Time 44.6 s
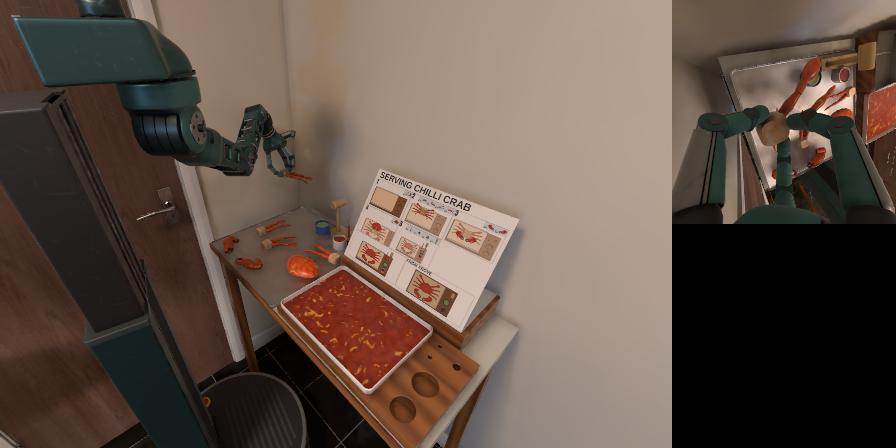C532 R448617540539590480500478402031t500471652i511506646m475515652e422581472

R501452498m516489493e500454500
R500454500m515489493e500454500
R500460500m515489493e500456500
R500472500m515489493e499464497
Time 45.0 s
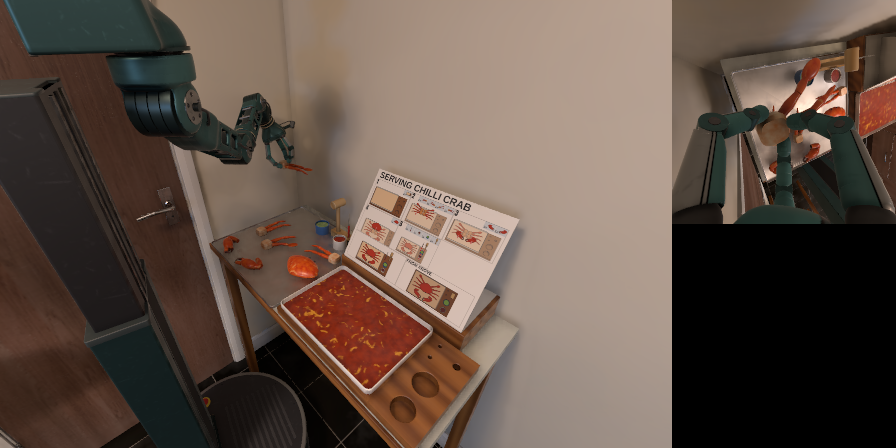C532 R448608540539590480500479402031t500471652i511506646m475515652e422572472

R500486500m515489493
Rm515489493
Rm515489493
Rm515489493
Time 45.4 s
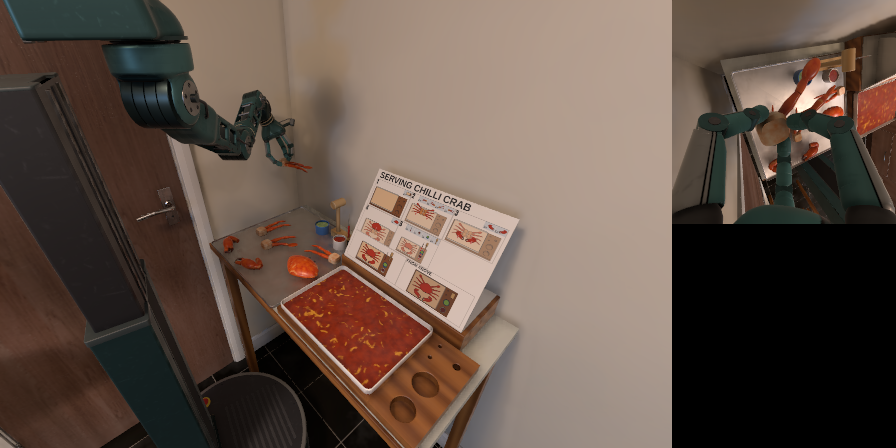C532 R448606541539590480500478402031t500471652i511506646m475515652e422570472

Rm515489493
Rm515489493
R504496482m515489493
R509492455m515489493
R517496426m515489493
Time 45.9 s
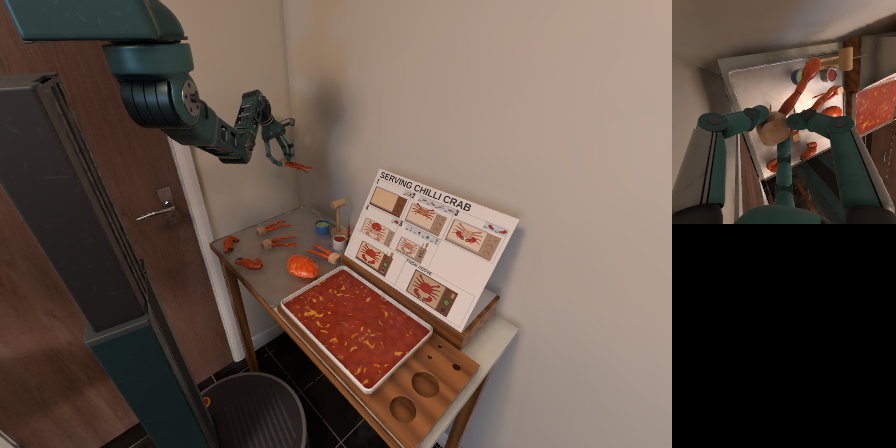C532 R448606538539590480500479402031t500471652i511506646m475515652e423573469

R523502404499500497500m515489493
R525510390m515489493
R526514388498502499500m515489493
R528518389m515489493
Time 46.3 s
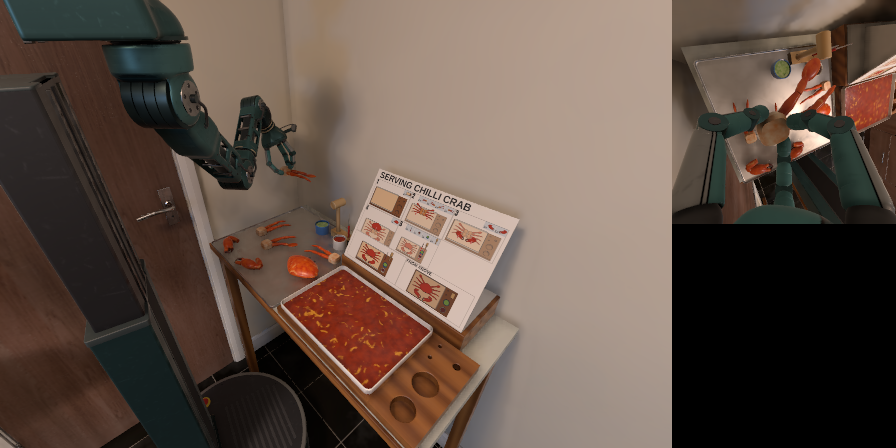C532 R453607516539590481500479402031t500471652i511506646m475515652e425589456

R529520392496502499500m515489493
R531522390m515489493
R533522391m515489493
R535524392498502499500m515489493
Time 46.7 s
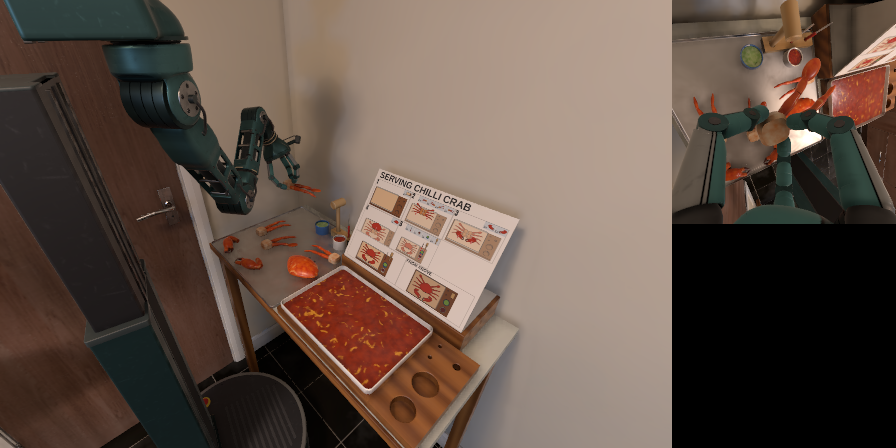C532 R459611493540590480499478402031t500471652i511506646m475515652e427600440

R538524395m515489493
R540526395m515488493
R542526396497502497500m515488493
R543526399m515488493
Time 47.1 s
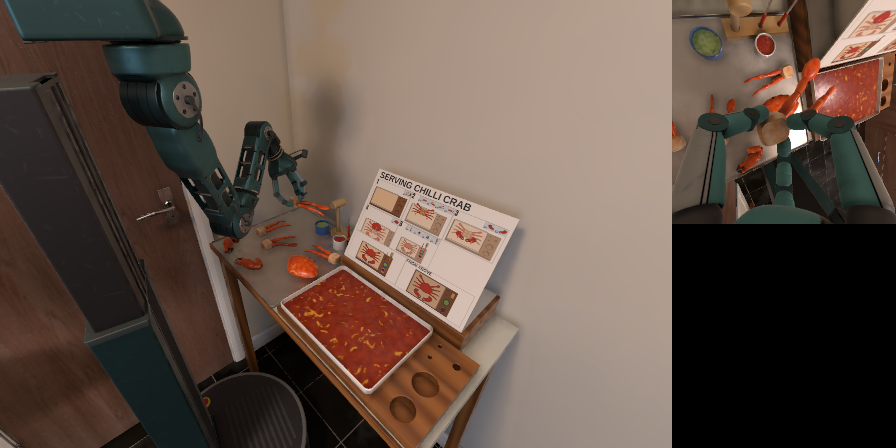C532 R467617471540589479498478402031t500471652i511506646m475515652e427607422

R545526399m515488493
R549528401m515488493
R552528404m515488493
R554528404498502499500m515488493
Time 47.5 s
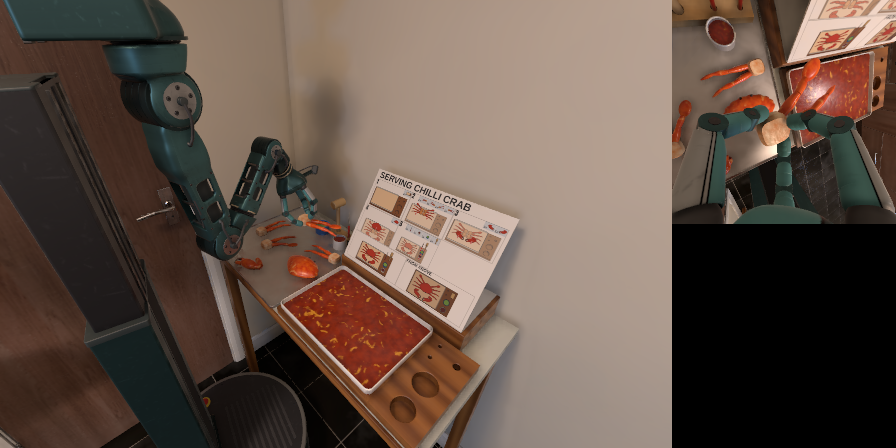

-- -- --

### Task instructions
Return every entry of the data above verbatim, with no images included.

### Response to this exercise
Time 44.6 s
C532 R448617540539590480500478402031t500471652i511506646m475515652e422581472

R501452498m516489493e500454500
R500454500m515489493e500454500
R500460500m515489493e500456500
R500472500m515489493e499464497
Time 45.0 s
C532 R448608540539590480500479402031t500471652i511506646m475515652e422572472

R500486500m515489493
Rm515489493
Rm515489493
Rm515489493
Time 45.4 s
C532 R448606541539590480500478402031t500471652i511506646m475515652e422570472

Rm515489493
Rm515489493
R504496482m515489493
R509492455m515489493
R517496426m515489493
Time 45.9 s
C532 R448606538539590480500479402031t500471652i511506646m475515652e423573469

R523502404499500497500m515489493
R525510390m515489493
R526514388498502499500m515489493
R528518389m515489493
Time 46.3 s
C532 R453607516539590481500479402031t500471652i511506646m475515652e425589456

R529520392496502499500m515489493
R531522390m515489493
R533522391m515489493
R535524392498502499500m515489493
Time 46.7 s
C532 R459611493540590480499478402031t500471652i511506646m475515652e427600440

R538524395m515489493
R540526395m515488493
R542526396497502497500m515488493
R543526399m515488493
Time 47.1 s
C532 R467617471540589479498478402031t500471652i511506646m475515652e427607422

R545526399m515488493
R549528401m515488493
R552528404m515488493
R554528404498502499500m515488493
Time 47.5 s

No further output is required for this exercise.